Together AI now claims a 60% cost reduction through workload-specific optimization (up from the earlier "20% lower cost" claim), and 76% lower cost than Claude Opus 4.6 for coding-agent workloads — vendor benchmarks that vary by model and workload.[1]

Strengths

  • Research pedigree — FlashAttention-4, ATLAS, and Mamba-3 show the optimization engine is still producing[2]
  • Current hardware — On-demand Blackwell B200 clusters, with GB200/GB300 NVL72 for scale
  • Full stack — Inference + fine-tuning + pre-training + clusters + code sandboxes under one roof
  • Open-source contributions — RedPajama (100T+ tokens, 500+ models), DeepCoder build community trust[2]
  • Real traction — ~$1B annualized revenue and marquee customers like Cursor and ElevenLabs[3]
  • Performance claims — 2x faster inference, 60% cost reduction, 90% faster pre-training[1]

Weaknesses / Risks

  • Premium positioning — Cutting-edge hardware comes at a price
  • Compliance still maturing — ISO 27001:2022 landed in June 2026, but HIPAA is not advertised (vs Baseten, Fireworks)[6]
  • Crowded market — Competing with well-funded Baseten, Fireworks, and custom silicon players; some developers rank cheaper hosts above it on price-to-performance[7]
  • Scope expansion — CodeSandbox/sandbox products and speech-to-text broaden the surface area beyond core inference
  • Valuation expectations — A reported $7.5B valuation prices in continued 3x-style growth[3]

What Developers Say

Public developer commentary on Together AI is thinner than its revenue scale would suggest; the most candid thread remains the Hacker News discussion of the CodeSandbox acquisition. There, user ilrwbwrkhv pushed back on the company's self-description: "'Together AI has quickly grown into the leading hosting platform for AI' Lol. Definitely not." — ranking Together "at the bottom of the pile" against Cerebras, DeepInfra, and Hyperbolic on price-to-performance.[7] That is one voice from December 2024, and the company's customer list (Cursor, Decagon, ElevenLabs) suggests production buyers see it differently[1] — but no strong corpus of recent first-hand developer reviews surfaced as of June 2026.

Competitive Landscape

vs. Baseten: Baseten leads on compliance (HIPAA) and GPU breadth. Together AI leads on hardware generation, research, and now scale (~$1B annualized revenue).
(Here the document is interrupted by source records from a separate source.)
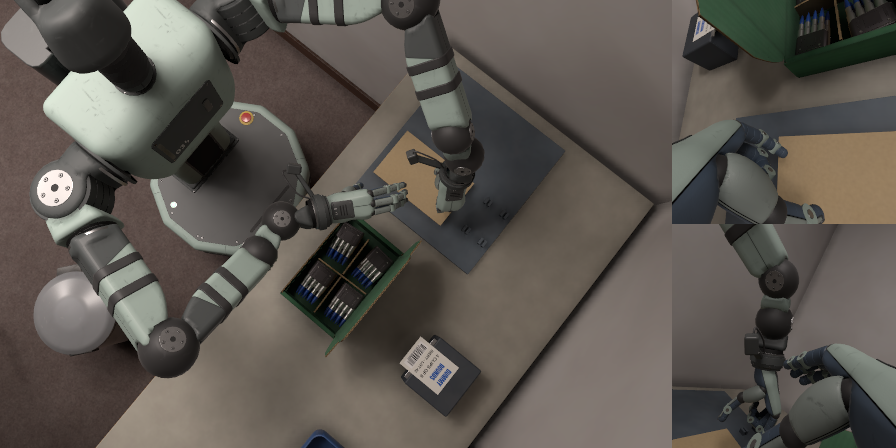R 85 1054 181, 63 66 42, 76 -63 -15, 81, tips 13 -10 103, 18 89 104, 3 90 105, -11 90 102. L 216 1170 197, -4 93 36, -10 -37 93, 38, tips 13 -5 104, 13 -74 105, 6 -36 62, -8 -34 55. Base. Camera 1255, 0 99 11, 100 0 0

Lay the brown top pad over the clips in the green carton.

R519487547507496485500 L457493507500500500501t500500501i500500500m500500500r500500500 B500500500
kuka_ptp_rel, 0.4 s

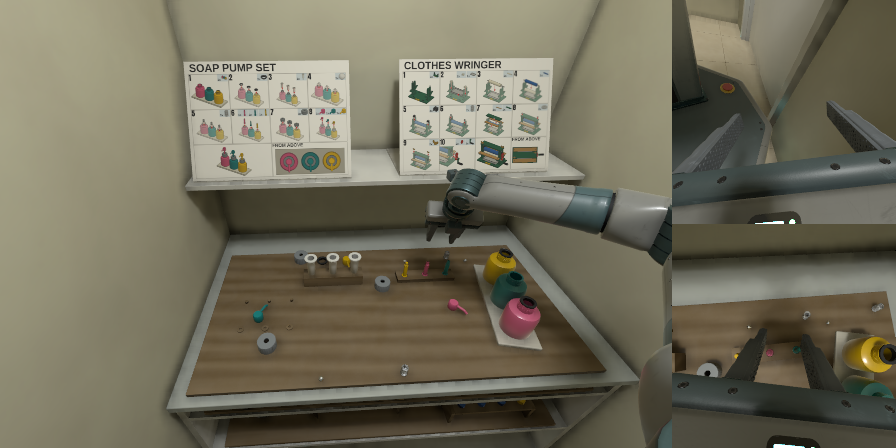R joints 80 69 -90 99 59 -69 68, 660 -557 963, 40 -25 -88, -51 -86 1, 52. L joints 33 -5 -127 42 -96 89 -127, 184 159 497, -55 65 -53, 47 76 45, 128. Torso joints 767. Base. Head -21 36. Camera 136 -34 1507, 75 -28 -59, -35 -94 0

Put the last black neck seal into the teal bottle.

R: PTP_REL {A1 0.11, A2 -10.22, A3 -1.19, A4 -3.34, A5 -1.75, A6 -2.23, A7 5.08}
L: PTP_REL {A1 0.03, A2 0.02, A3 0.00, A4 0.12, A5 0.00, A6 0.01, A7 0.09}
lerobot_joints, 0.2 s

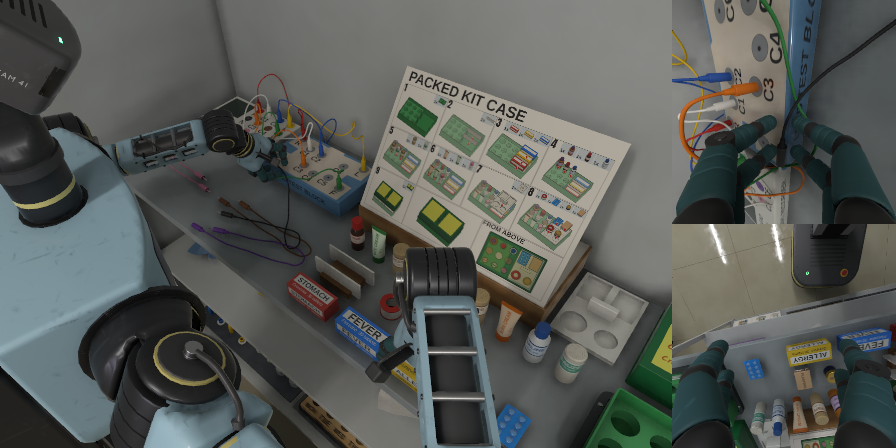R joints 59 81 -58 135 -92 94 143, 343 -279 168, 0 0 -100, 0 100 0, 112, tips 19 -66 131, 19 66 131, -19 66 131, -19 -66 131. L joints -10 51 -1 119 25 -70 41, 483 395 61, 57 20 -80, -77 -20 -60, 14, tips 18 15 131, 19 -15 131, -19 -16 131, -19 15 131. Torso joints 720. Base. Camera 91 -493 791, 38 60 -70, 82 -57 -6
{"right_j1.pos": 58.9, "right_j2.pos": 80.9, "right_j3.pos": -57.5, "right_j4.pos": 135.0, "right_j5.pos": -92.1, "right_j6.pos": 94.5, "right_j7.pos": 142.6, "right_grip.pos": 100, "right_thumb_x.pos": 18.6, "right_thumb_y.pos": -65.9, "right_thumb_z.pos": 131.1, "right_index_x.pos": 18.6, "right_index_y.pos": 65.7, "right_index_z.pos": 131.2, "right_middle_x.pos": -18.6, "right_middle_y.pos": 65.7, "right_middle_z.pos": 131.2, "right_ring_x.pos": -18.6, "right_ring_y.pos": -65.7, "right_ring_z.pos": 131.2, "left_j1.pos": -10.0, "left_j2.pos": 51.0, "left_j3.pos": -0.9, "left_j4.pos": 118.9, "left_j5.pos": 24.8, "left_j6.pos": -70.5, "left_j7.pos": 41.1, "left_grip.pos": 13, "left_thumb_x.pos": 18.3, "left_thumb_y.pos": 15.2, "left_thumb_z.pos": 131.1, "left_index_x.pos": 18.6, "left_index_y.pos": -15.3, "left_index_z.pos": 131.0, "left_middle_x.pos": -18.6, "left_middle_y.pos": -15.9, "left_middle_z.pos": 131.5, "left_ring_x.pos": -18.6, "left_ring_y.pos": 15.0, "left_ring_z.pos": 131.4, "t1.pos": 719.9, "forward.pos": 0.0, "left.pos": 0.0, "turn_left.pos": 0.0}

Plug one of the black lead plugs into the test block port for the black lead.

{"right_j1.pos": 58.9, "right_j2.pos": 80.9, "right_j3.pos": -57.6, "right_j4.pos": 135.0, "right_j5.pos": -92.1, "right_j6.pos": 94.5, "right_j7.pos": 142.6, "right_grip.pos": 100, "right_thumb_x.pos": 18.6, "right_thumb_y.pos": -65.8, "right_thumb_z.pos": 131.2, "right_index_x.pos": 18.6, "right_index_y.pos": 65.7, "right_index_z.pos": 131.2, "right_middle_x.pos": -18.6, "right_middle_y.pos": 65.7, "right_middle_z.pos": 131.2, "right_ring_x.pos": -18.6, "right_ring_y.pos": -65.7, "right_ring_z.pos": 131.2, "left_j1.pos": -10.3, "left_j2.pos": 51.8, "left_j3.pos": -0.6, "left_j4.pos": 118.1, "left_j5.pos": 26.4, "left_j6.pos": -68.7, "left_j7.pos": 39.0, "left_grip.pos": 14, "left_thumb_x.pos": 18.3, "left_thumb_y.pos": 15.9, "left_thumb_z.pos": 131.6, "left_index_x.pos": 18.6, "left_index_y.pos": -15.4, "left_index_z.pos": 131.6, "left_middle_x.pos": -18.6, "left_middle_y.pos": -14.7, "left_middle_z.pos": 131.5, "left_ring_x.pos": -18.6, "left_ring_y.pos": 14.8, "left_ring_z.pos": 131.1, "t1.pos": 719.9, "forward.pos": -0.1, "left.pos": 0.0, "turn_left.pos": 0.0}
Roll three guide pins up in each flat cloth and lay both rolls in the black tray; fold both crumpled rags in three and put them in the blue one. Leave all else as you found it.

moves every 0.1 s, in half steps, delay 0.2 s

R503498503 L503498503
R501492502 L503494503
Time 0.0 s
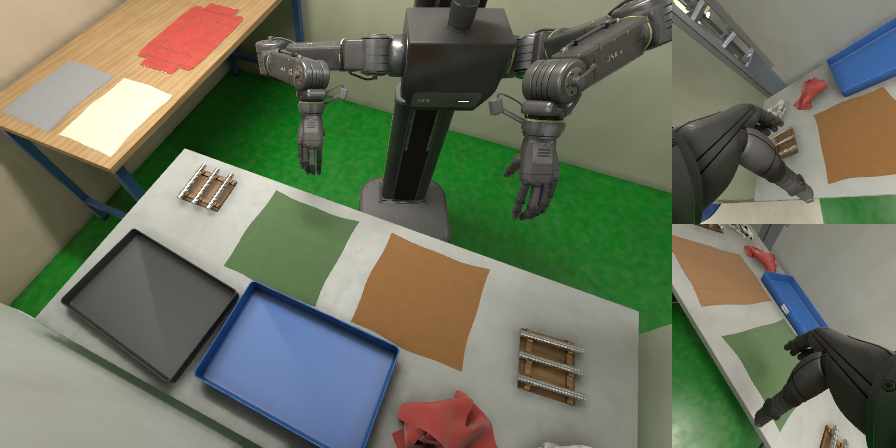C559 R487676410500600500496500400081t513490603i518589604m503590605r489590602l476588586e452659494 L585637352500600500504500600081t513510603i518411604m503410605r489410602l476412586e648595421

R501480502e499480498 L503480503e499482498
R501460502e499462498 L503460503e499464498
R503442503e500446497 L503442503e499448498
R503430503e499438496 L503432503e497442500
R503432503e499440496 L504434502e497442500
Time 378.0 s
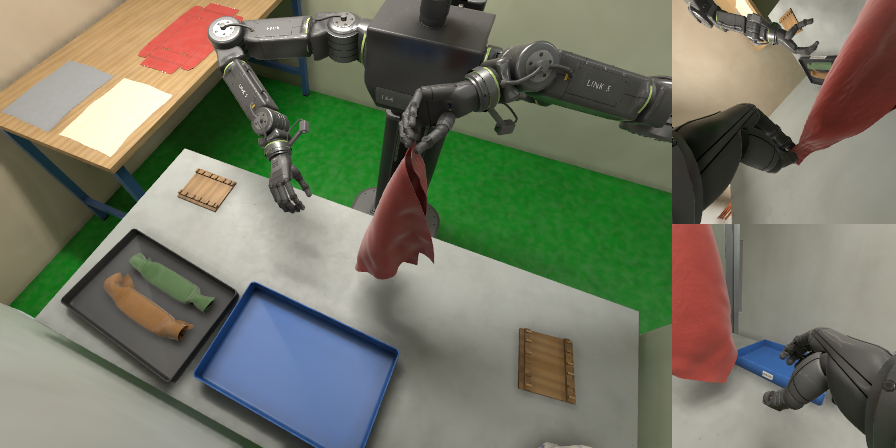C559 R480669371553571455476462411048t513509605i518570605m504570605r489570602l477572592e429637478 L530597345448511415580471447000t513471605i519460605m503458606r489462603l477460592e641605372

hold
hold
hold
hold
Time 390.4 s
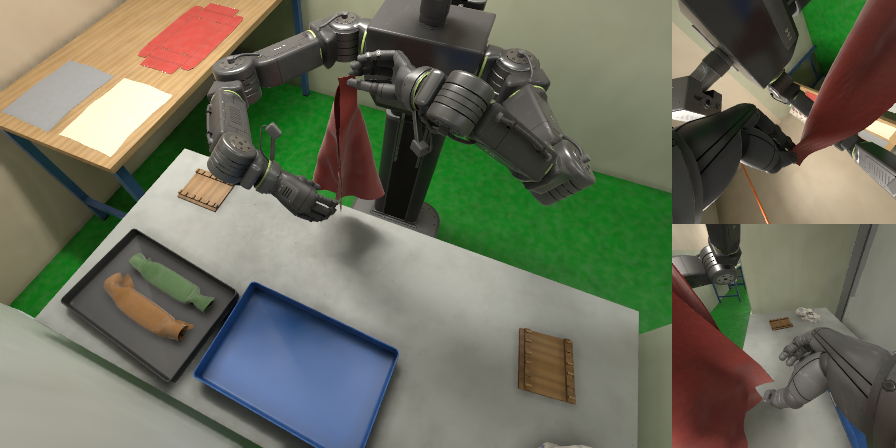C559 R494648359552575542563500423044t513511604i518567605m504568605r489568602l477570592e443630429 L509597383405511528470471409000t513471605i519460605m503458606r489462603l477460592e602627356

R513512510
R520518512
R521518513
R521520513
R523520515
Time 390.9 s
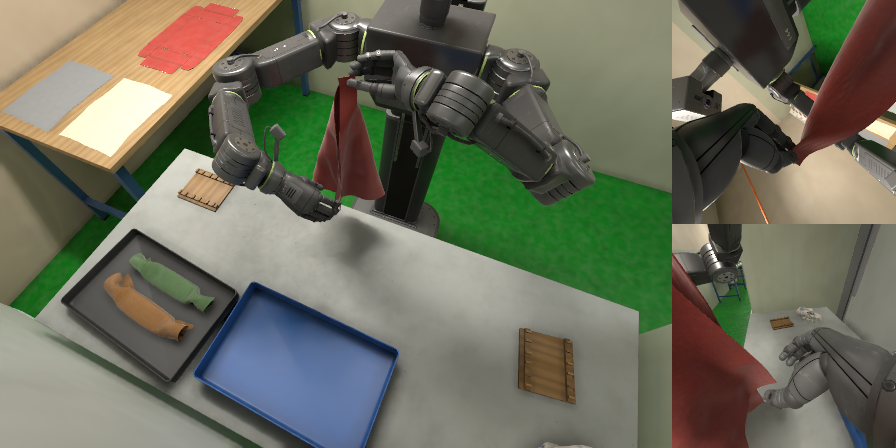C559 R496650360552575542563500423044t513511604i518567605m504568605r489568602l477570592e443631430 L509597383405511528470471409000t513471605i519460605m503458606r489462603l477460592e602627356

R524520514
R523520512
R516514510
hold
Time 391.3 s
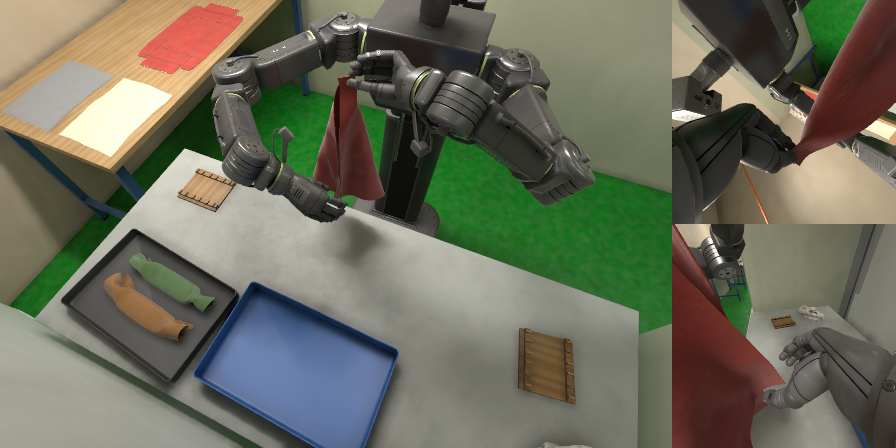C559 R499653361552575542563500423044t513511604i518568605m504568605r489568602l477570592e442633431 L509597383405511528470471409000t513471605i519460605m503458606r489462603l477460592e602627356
vs. Fireworks AI: Fireworks focuses on pure inference speed and reliability. Together AI offers a broader platform including pre-training and code sandboxes.

vs. Groq/Cerebras: Custom silicon is faster for supported models. Together AI offers more model variety and fine-tuning.

vs. Modal: Modal is general-purpose serverless compute. Together AI is purpose-built for AI workloads with optimized serving.

Ideal User

  • AI teams wanting current-generation NVIDIA hardware without managing infrastructure
  • Organizations needing the full ML lifecycle (train → fine-tune → serve), plus sandboxed code execution for agents
  • Research groups that value open-source contributions and community alignment
  • Companies running large-scale inference across many model types

Bottom Line

Together AI is the research-meets-production play in AI inference, and the bet is now validated by numbers: roughly $1B annualized revenue, a reported $1B raise at $7.5B, and customers like Cursor and ElevenLabs.[3] The FlashAttention-4/ATLAS pipeline and on-demand Blackwell clusters create genuine technical differentiation, and the CodeSandbox acquisition has matured into a real agent-infrastructure product rather than a distraction.[5]

Recommended for: Teams that want one platform for the entire ML lifecycle — training through serving through agent sandboxes — with research-grade optimization.

Not recommended for: Buyers who shop purely on price-per-token (cheaper hosts exist) or who need HIPAA-grade compliance today.

Outlook: Expect the funding round to close and the platform to keep absorbing adjacent agent infrastructure (sandboxes, speech, coding-agent serving). The main thing to watch is whether premium pricing holds as Blackwell capacity commoditizes.